Digital violence is massive in Europe – economy

A few months ago, a case would have occurred in Hamburg and now concerns justice. A store owner called a police officer a “student pilot”, according to the official’s allegation. Follows: charges of insult, the prosecutor’s office investigated, the criminal proceedings will soon open.

If this episode had taken place on the internet, if the victim had been a woman instead of a police officer, if the insult had been a much meaner word or even a threat of death or rape, the case would likely have shot differently. Most likely, nothing would have happened. “Hate on the net usually has no consequences, unfortunately it has to be said that way,” says Anna-Lena von Hodenberg, founder of the organization Hate Aid, which supports victims of hate on the net with funding from legal costs, among others.

Open detailed view

“The platforms have invested a lot of money in lobbying in Brussels,” explains Anna-Lena von Hodenberg, founder of the Hate Aid organization.

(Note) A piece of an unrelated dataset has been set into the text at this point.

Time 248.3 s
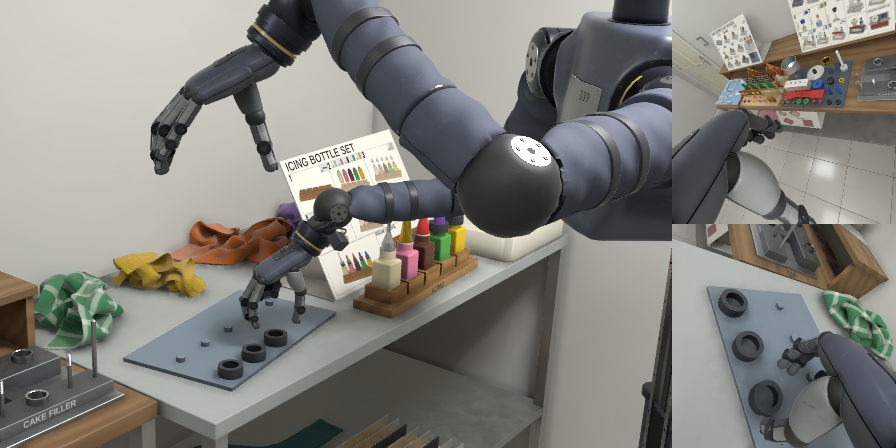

(Photo: Andrea Heinsohn / oh)

A new representative survey carried out on behalf of Hate Aid and the Alfred Landecker Foundation shows: Digital violence has taken on massive proportions in Europe. 91% of young adults have witnessed the hate and agitation on the Internet multiple times. One in two people in the 18-35 age group have even been personally affected by digital violence. Across all age groups, more than two-thirds of those surveyed have experienced hatred and unrest on the Internet in their lifetime. Women in particular are affected and, therefore, censor themselves: 52% of women surveyed are increasingly cautious and anonymous via social networks for fear of digital attacks. But 35 percent of men are intimidated by the threat of hate. A total of 2,000 people aged 18 to 80 across the 27 EU member states were interviewed for the study in 2021.

However, unwanted online nude photos, slurs or threats of rape rarely end up in court. “Twitter and Facebook are in Ireland. A Greek victim should formulate the complaint in English and file it in Ireland in a legally secure manner,” Hodenberg explains. “It’s expensive, nobody does that.” And most victims are also reluctant to try to assert their rights directly against major social media platforms such as Twitter or Facebook or against pornographic platforms where real or fake images or videos of women are often found against their will. . “The obstacles are too high,” says Hodenberg.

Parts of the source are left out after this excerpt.